A 3D residual neural network (ResNet) trained on MRI images to perform brain age prediction implemented using TensorFlow (version 2.1.0). The method was trained on four image types: raw T1 images, Jacobian maps, and gray and white matter segmentation maps. In our experiments, the ResNet was trained and evaluated on an Icelandic brain MRI dataset (1,264 healthy subjects) and the IXI dataset (440 images), and then used to generating brain age predictions for the UK Biobank (19,642 subjects). For a detailed discription of the method see Brain age prediction using deep learning uncovers associated sequence variants.

Notebooks

Notebooks detailing the training of the ResNets and generation of UK Biobank predictions are provided for the four image types: raw T1 images, Jacobian maps, gray matter segmentation maps, white matter segmentation maps.

Pretrained Networks

Pretrained 3D residual networks can be found in the Models directory.

Setup

Preprocessing

All MRI images need to be preprocessed using the CAT12 toolbox. The MRI template that was used for coregisteration has been removed in the latest version of CAT12 (Template_1_IXI555_MNI152.nii). This template can be found in Version 12.6 of CAT12. However, due to small differences between CAT12 versions, it is likely that the pretrained networks work best with the same CAT12 version that was used during training (Version 1092).

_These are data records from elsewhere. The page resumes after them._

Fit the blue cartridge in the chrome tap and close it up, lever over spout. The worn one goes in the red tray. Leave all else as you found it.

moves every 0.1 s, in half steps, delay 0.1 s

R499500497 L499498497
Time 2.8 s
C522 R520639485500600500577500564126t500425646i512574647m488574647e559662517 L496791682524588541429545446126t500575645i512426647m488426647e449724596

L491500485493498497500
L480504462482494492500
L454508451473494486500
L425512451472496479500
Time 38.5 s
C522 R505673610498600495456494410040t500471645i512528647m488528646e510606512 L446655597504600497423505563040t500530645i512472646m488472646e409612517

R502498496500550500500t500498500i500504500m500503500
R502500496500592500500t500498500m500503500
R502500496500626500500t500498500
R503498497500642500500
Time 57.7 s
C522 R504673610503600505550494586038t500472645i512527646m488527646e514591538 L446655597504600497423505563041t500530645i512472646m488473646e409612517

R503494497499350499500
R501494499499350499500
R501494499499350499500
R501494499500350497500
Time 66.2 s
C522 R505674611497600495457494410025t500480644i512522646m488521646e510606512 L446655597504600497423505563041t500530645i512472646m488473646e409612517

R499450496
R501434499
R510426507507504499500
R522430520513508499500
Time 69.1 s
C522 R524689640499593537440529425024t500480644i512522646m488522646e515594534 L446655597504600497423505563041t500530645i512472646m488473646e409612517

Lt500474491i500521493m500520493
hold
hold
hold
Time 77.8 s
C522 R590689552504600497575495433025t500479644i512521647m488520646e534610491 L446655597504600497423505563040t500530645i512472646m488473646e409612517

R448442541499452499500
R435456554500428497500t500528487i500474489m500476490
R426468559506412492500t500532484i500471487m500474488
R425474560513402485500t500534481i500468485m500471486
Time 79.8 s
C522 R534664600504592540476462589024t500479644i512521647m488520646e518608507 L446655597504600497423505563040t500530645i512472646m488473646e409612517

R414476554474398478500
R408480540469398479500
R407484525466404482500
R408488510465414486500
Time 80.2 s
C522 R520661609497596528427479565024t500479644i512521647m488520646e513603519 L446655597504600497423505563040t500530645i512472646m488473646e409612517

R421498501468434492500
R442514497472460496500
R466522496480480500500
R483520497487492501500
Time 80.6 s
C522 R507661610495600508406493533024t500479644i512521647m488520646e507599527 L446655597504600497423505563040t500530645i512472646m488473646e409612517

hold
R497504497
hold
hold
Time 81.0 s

Replacing the training data

The Icelandic dataset that was use for training is not publicly available, however, it can be replaced with any sufficiantly large MRI dataset. The training code provided in the notebooks can be reused by replacing the train, val, test data frames with new data. For new data frames it is necessary to proved four columns: Loc, Scanner, Gender, Age.

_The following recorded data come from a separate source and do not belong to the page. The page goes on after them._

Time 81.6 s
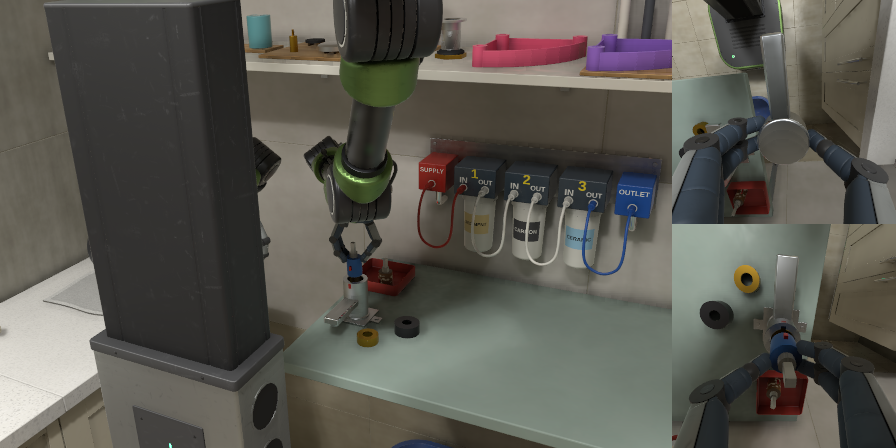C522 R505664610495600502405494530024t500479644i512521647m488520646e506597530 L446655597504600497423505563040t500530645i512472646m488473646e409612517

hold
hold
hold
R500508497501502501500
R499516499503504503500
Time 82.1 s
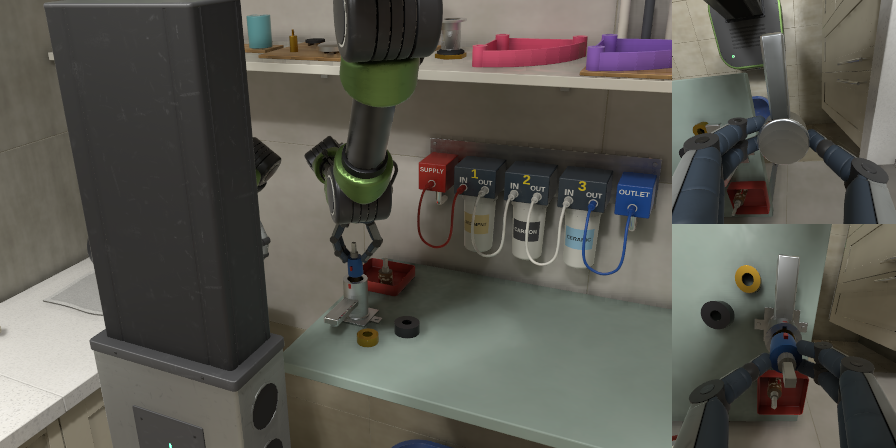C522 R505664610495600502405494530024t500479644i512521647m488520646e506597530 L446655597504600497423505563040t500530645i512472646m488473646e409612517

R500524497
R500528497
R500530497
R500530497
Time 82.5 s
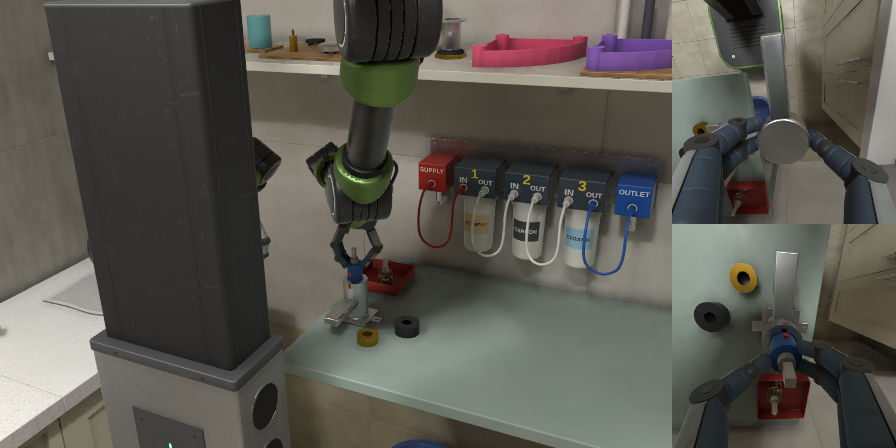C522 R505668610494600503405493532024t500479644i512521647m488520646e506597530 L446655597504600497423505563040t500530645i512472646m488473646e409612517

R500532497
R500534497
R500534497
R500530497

  • Loc should include all paths to the preprocessed MRI NIFTI files.
  • Scanner is an integer (0 or 1) specifiying the MRI scanner source.
  • Gender should be an integer specifying the subjects sex (0 if male, 1 if female).
  • Age should specify the subjects age during the imaging visit.

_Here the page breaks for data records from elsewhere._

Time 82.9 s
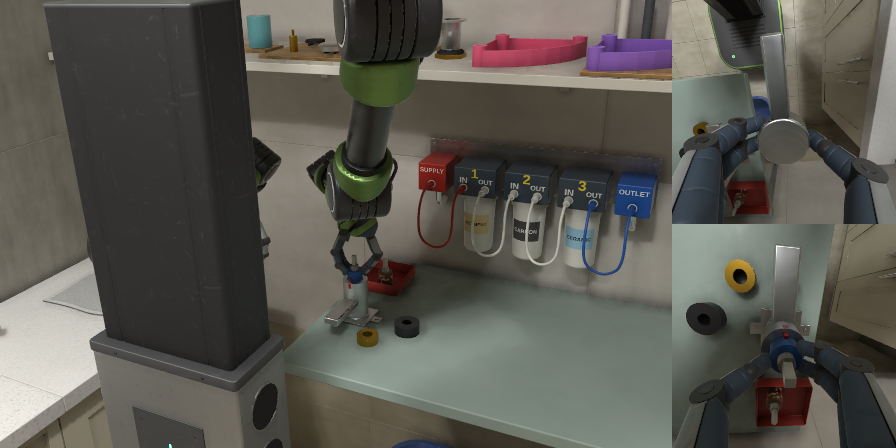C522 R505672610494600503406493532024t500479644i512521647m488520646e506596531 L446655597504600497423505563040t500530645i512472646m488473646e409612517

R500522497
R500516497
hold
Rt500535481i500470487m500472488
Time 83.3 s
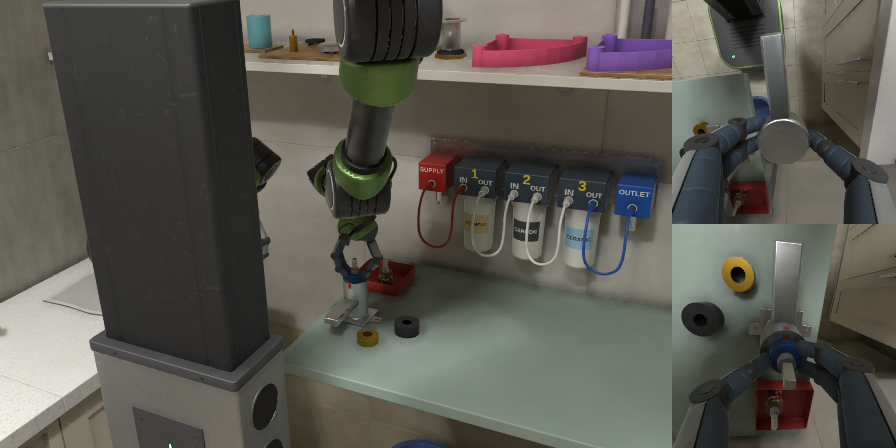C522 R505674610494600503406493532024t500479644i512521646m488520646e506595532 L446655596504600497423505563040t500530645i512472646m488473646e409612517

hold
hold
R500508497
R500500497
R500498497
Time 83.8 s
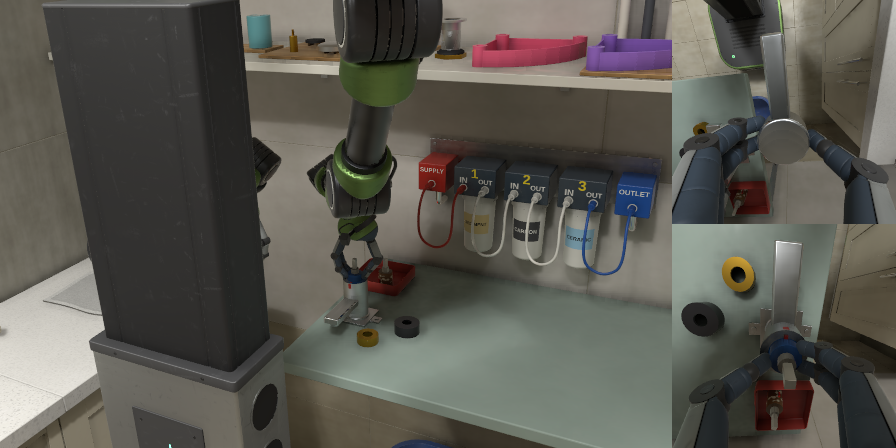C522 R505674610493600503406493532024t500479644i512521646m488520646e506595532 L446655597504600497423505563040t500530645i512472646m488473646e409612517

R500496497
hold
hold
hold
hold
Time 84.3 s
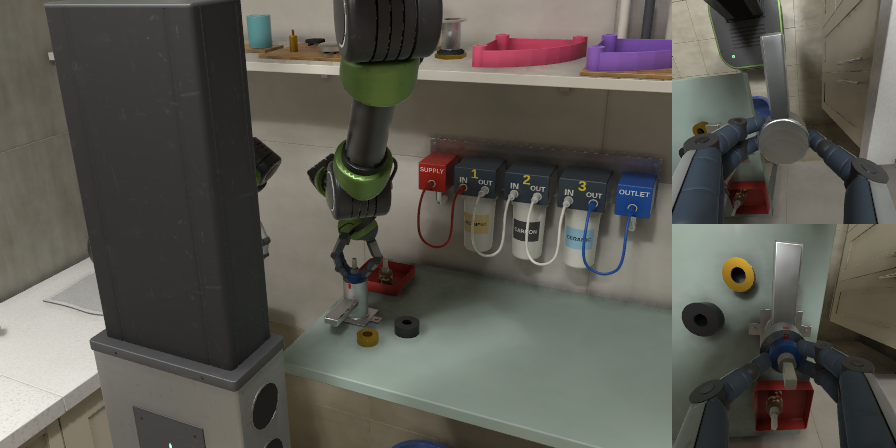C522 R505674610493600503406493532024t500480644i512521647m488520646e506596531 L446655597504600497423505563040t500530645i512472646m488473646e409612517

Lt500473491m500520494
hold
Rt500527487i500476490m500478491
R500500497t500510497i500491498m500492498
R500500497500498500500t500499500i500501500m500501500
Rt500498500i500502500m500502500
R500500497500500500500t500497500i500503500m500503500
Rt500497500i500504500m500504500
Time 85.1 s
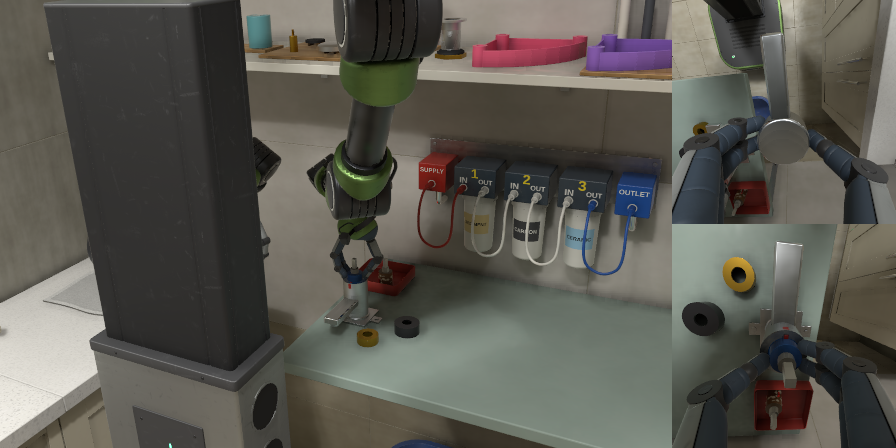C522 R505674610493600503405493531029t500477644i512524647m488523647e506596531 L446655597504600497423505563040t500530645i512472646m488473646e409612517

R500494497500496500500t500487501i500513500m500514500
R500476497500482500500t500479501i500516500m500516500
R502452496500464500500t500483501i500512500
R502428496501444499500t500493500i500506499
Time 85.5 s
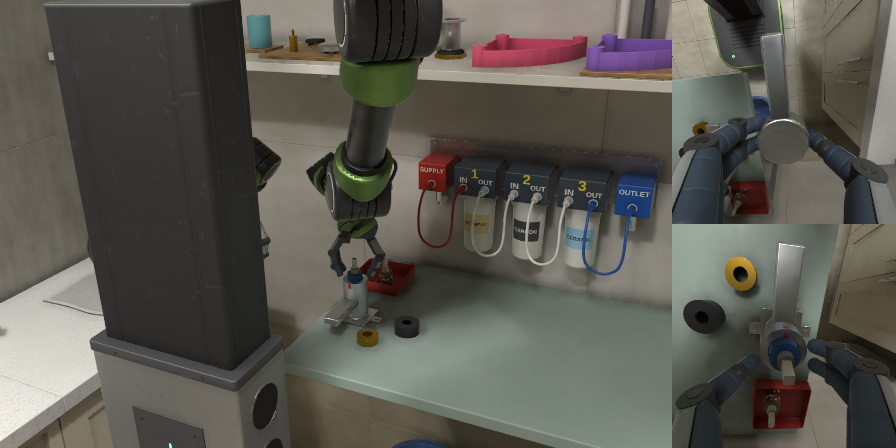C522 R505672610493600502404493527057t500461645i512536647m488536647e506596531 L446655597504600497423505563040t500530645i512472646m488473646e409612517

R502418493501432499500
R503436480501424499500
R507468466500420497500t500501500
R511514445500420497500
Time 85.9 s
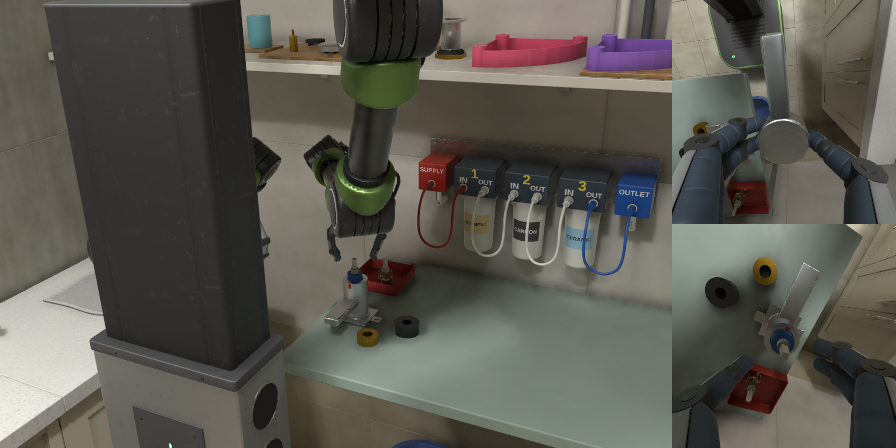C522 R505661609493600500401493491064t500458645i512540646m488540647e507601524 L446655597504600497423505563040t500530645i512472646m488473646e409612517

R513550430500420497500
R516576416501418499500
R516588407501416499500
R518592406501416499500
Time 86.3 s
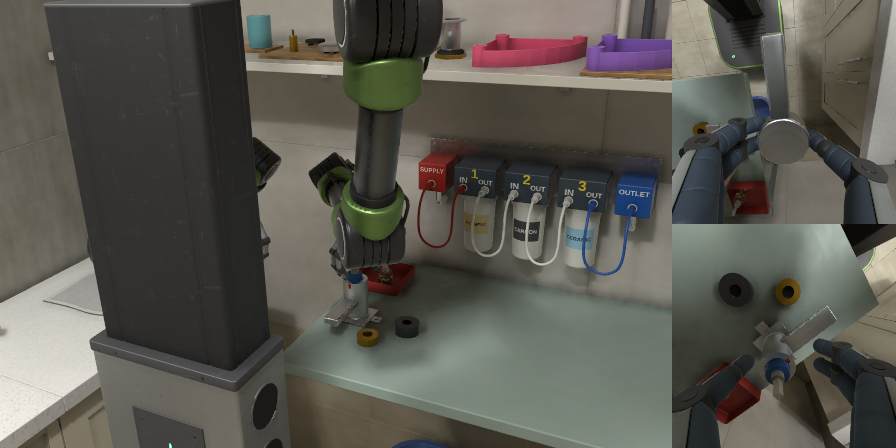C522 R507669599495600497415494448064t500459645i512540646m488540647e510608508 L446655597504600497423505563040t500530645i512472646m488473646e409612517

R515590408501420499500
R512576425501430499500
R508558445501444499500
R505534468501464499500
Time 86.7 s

Note that the current ResNet version can only handle two scanner sources. In cases where the dataset includes more than two sources it is necessary to one hot encode the scanner variable and add more inputs to the ResNet. Alternativly, the scanner variable can be replaced with some other variable of interest, e.g., total intracranial volume.

Generating brain age predictions for the UK Biobank

To generate brain age predictions for the UK Biobank data it is necessary to download the MRI brain scans from UK Biobank and place the preprocessed NIFTI files in the folder Data/CAT_UK_Biobank.

Citing

If you find this work useful in your research, please consider citing:

@article{jonsson2019brain,
  title={Brain age prediction using deep learning uncovers associated sequence variants},
  author={J{\'o}nsson, Benedikt Atli and Bjornsdottir, Gyda and Thorgeirsson, TE and Ellingsen, Lotta Mar{\'\i}a and Walters, G Bragi and Gudbjartsson, DF and Stefansson, Hreinn and Stefansson, Kari and Ulfarsson, MO},
  journal={Nature communications},
  volume={10},
  number={1},
  pages={1--10},
  year={2019},
  publisher={Nature Publishing Group}
}

Todo

  • Add code for models trained on SBM and VBM features, such as, Gaussian process regression and SVR.